Hordes of urchins darted amongst the pedestrians, sooty-faced, bare-footed, their torn trousers held up by string. They whistled, cheered and generally caused havoc.
A peeler kept vigil, his horse prancing nervously as the carriages rattled past. A cartload of night soil trundled by, sending a wave of noxious air towards the open window of the carriage. Lady Morgan lifted her perfumed handkerchief to her face. Just then she spotted a crossing sweeper running before a well-dressed young gentleman whose good looks and groomed appearance set him apart from the crowd. His back bent obsequiously, the sweeper cleared aside the horse droppings and debris that covered the pavement ahead of the man.
They reached the carriage and the crossing sweeper put out his mitten-covered hand for a tip. By the time the man had paid him, there was an urchin offering to open the carriage door for him. Hamish Campbell angrily dismissed him with a wave. Hoisting himself into the brougham, he took a seat opposite Lady Morgan, slightly breathless from his brisk walk.
‘Why, we have become quite clandestine,’ he remarked as Lady Morgan offered him her lips.

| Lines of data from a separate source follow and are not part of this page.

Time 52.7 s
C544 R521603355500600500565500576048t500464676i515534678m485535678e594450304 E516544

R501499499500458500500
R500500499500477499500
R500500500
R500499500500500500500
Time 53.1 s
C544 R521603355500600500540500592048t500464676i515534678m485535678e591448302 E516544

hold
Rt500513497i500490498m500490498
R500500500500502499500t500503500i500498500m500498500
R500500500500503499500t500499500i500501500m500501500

He kissed her on the cheek instead and, flicking the tails of his plaid frock coat clear of the seat, leaned back against the cushioned upholstery.
‘Clandestine? It is only married individuals or unchaperoned virgins who need be clandestine,’ Lady Morgan retaliated. ‘No, I’m afraid we have become quite estranged. And that, my elusive friend, isn’t nearly as exciting.’

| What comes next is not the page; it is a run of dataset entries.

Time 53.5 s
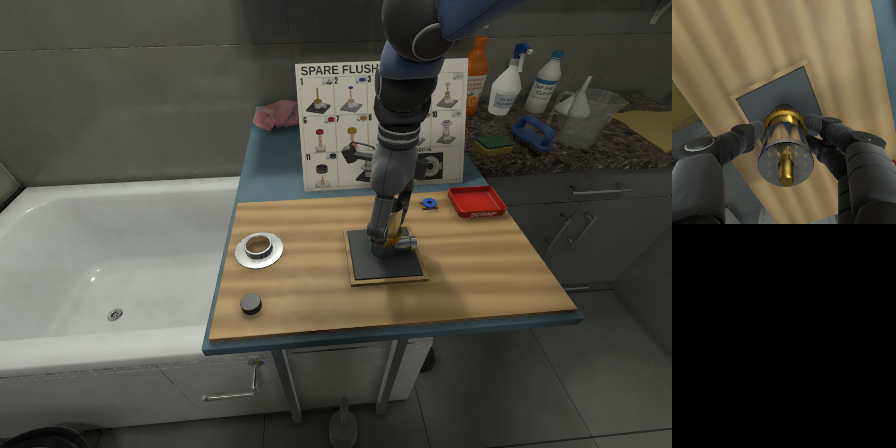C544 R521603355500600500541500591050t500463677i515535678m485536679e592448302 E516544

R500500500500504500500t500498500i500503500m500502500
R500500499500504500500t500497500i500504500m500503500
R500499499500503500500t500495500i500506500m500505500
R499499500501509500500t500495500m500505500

Hamish pulled off his cream kid gloves and rubbed his hands together in a vain attempt to alleviate the cold that had cramped his fingers. He had been avoiding this encounter for as long as he could; it was only when Lady Morgan’s manservant visited with a second request that he had acquiesced.
‘Are you feeling neglected, Frances?’
‘Feeling neglected? Why, I am neglected. I’ve had no escort for the past two operas, and I’ve had to resort to becoming that tedious child bride’s unofficial social secretary. And, as we both know, the husband is far more fascinating. N’est-ce pas?’
Sensing a trap, Hamish remained silent. The confessions people threw carelessly into such lapses of conversation had always astounded him and he knew Lady Morgan hated silence almost as much as she hated being ignored. He stared out of the window, painfully aware of her gaze, then felt her hand on his knee.
‘You do understand?’ she murmured softly.
Hamish noticed a small boy feeding the pigeons, accompanied by his uniformed nursemaid, and thought of more innocent times.
‘Frances, we have never been lovers.’
Floored by his directness, Lady Morgan blushed, something she couldn’t remember doing for years.
‘No, but I thought…it was implied…’
‘There was nothing implied.’
She watched his face closing against her and decided upon another tactic.
‘My dear boy, you cannot imagine what joy it gives me just to have you sitting here by my side. And we have enjoyed such extraordinary conversations; I had hoped it would lead to greater intimacy…’
Hamish was intensely aware of the social repercussions of incurring her wrath, and decided it would be wise to allow her hand to linger on his thigh. He received a small but not insignificant stipend from Lady Morgan, not to mention the advantageous introductions she facilitated. However, she was renowned for her possessiveness—a trait Hamish had known about when he embarked upon his original campaign. But some events in life could not be controlled or circumvented, even by the most ambitious of men.